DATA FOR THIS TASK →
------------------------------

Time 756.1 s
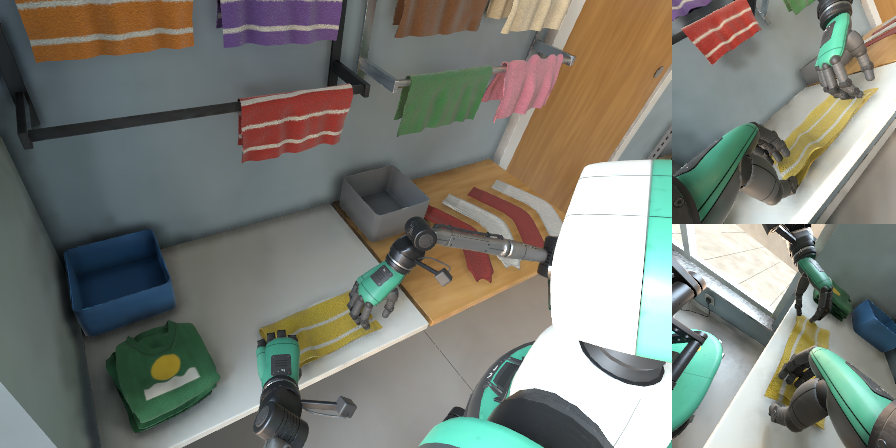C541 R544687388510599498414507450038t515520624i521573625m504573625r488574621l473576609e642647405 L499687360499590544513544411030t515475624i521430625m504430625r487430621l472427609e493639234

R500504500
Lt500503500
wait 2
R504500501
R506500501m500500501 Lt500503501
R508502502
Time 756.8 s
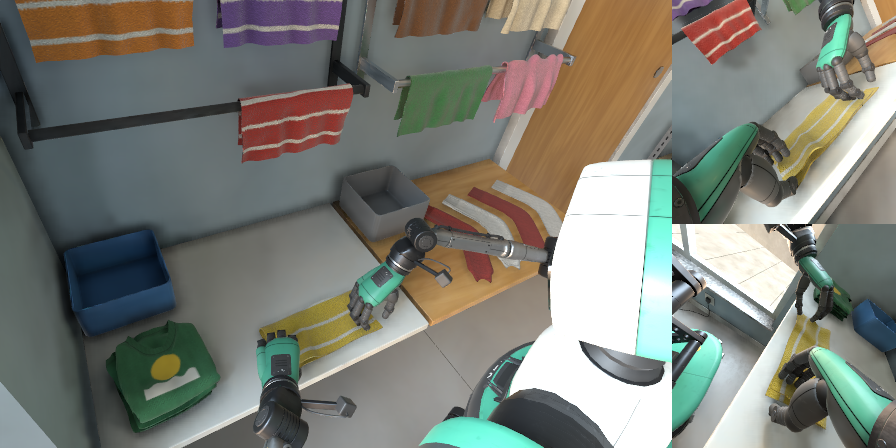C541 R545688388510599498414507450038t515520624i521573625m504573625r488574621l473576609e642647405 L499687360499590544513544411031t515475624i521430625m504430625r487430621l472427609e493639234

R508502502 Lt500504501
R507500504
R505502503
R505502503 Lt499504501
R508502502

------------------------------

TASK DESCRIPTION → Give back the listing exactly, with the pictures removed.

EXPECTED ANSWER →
Time 756.1 s
C541 R544687388510599498414507450038t515520624i521573625m504573625r488574621l473576609e642647405 L499687360499590544513544411030t515475624i521430625m504430625r487430621l472427609e493639234

R500504500
Lt500503500
wait 2
R504500501
R506500501m500500501 Lt500503501
R508502502
Time 756.8 s
C541 R545688388510599498414507450038t515520624i521573625m504573625r488574621l473576609e642647405 L499687360499590544513544411031t515475624i521430625m504430625r487430621l472427609e493639234

R508502502 Lt500504501
R507500504
R505502503
R505502503 Lt499504501
R508502502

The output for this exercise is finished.